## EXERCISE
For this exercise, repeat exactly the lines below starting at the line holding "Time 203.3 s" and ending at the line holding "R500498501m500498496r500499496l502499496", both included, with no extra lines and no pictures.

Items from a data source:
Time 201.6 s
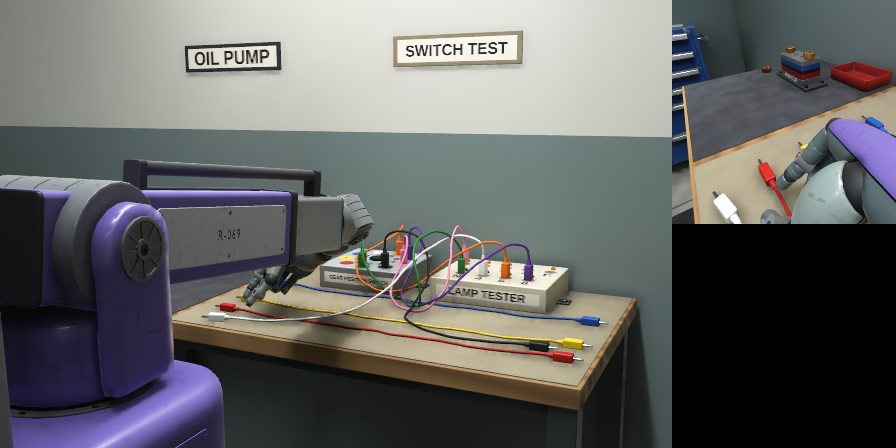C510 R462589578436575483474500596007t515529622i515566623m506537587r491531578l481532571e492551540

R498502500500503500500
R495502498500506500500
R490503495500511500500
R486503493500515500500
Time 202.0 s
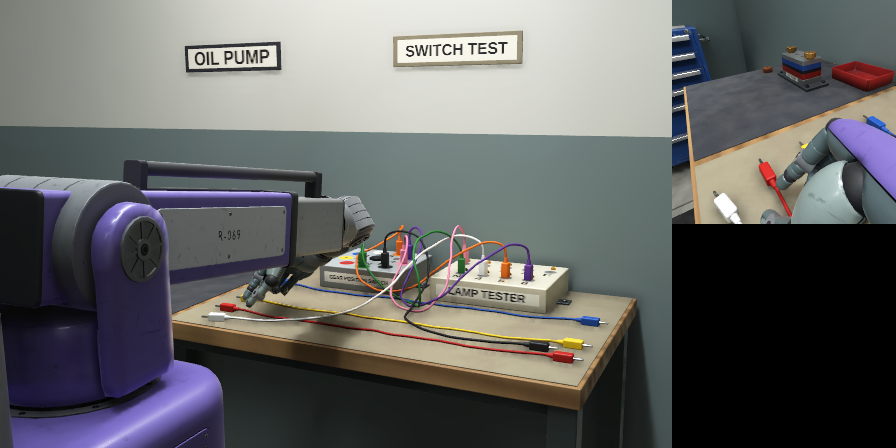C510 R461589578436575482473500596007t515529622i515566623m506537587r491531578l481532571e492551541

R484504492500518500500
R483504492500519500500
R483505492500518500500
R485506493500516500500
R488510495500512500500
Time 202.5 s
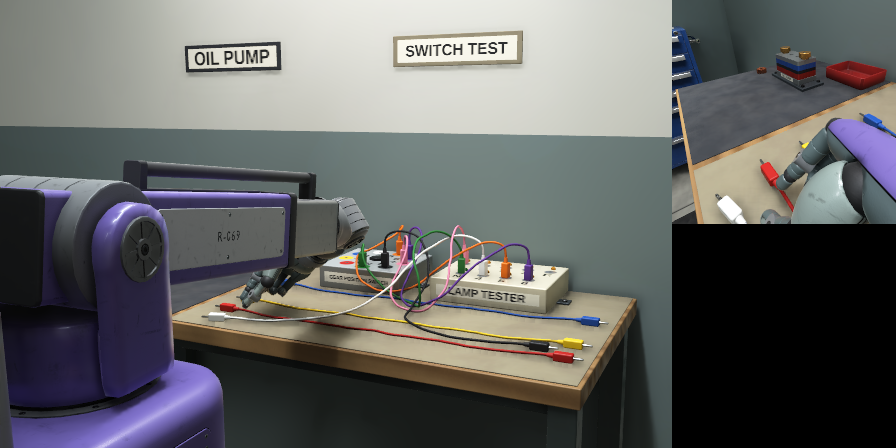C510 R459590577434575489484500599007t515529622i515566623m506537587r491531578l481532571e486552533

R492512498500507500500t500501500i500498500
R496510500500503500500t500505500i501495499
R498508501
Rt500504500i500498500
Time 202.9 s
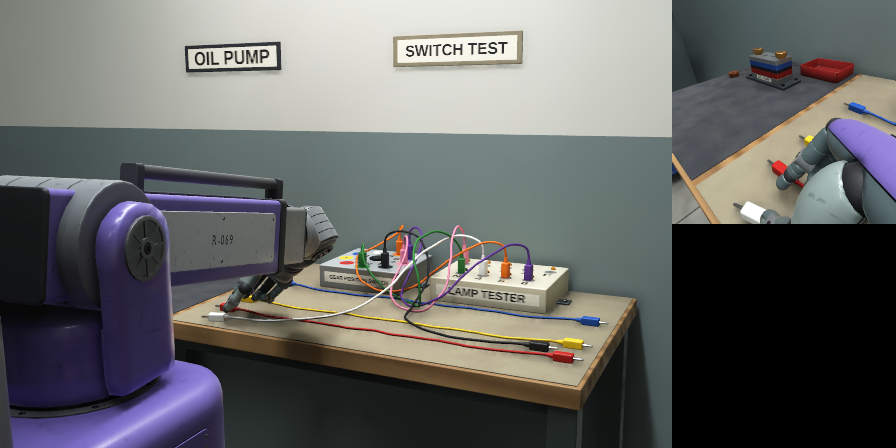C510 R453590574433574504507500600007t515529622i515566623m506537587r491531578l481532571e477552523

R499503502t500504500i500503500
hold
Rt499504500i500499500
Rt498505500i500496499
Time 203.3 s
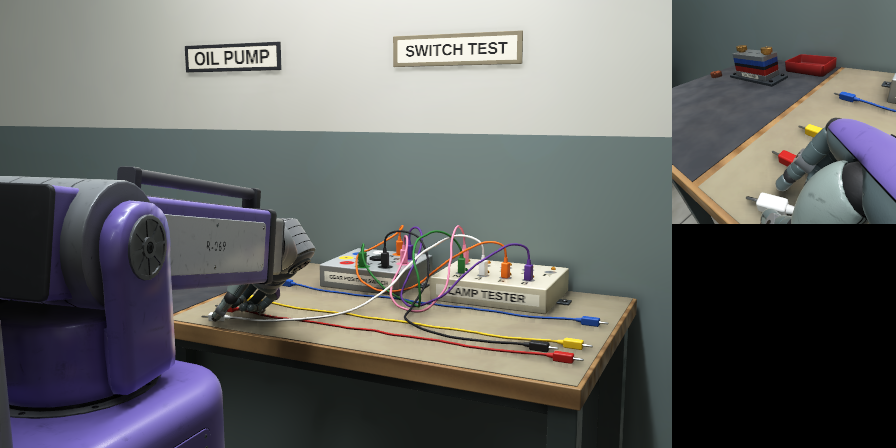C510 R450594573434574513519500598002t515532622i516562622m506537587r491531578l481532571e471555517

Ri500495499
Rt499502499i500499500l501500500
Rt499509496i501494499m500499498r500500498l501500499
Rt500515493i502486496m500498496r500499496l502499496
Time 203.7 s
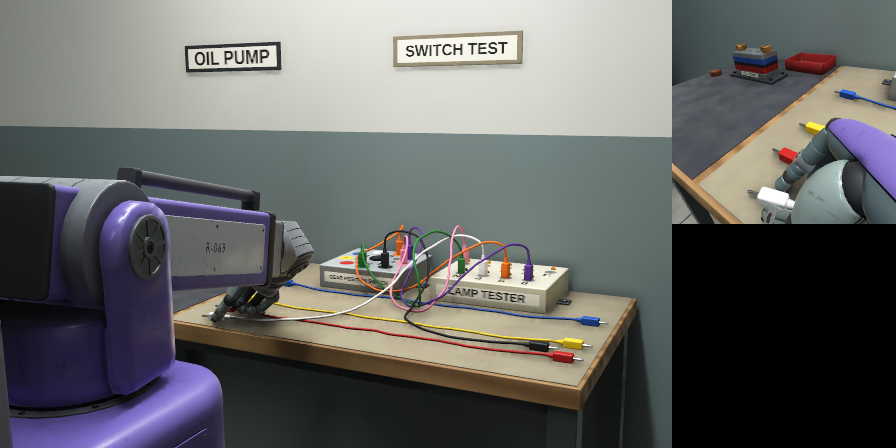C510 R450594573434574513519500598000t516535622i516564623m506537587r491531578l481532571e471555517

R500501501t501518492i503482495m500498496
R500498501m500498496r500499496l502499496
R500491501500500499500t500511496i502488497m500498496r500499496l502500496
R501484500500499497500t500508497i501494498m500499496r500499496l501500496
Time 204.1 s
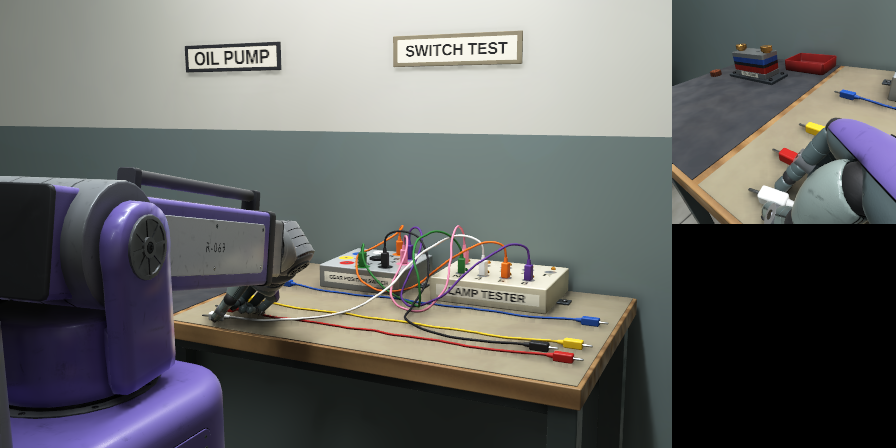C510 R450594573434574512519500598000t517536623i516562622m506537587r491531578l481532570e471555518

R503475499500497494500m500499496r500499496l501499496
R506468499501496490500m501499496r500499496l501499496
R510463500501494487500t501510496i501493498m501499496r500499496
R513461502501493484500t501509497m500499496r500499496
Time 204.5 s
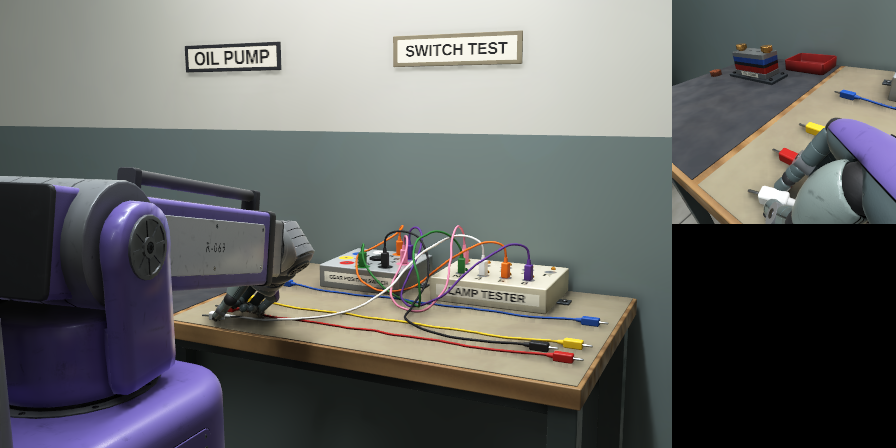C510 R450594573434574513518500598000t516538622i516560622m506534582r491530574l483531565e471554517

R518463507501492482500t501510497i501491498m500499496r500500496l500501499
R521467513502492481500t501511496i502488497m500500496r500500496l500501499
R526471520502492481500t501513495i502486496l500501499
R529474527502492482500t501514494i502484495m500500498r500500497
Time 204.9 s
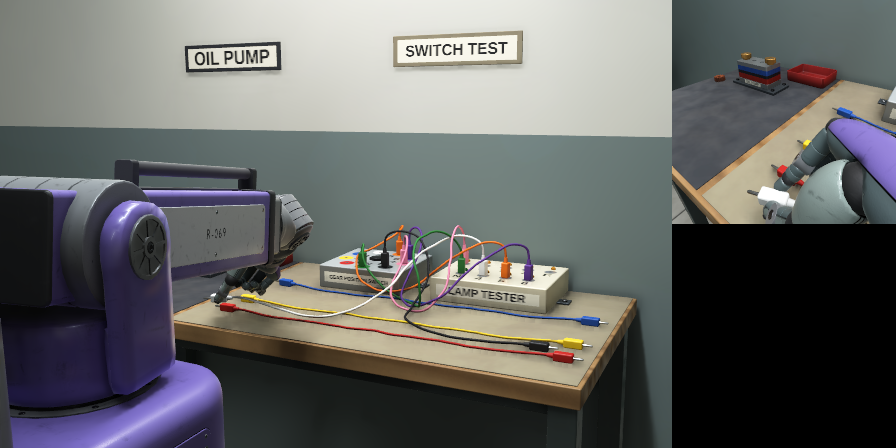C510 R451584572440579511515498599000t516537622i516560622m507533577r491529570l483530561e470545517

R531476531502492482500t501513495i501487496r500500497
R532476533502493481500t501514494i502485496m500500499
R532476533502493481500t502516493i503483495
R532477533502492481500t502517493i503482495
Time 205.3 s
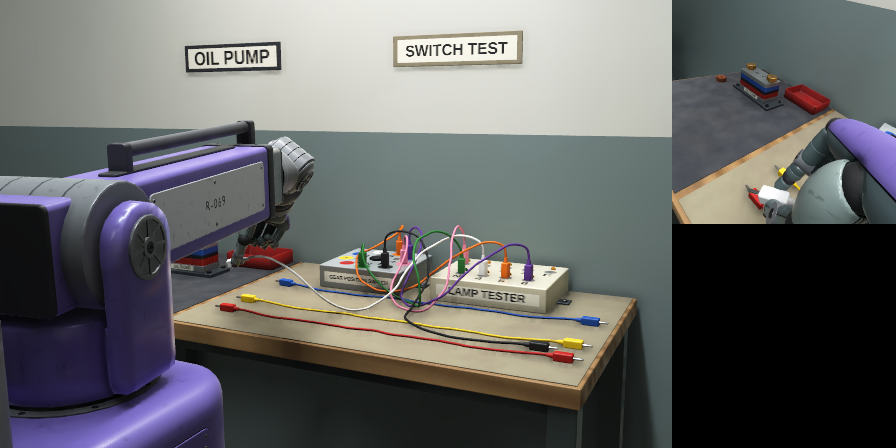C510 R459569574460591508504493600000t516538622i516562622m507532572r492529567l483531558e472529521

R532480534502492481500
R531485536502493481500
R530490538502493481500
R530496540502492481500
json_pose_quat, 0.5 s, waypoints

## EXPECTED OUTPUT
Time 203.3 s
C510 R450594573434574513519500598002t515532622i516562622m506537587r491531578l481532571e471555517

Ri500495499
Rt499502499i500499500l501500500
Rt499509496i501494499m500499498r500500498l501500499
Rt500515493i502486496m500498496r500499496l502499496
Time 203.7 s
C510 R450594573434574513519500598000t516535622i516564623m506537587r491531578l481532571e471555517

R500501501t501518492i503482495m500498496
R500498501m500498496r500499496l502499496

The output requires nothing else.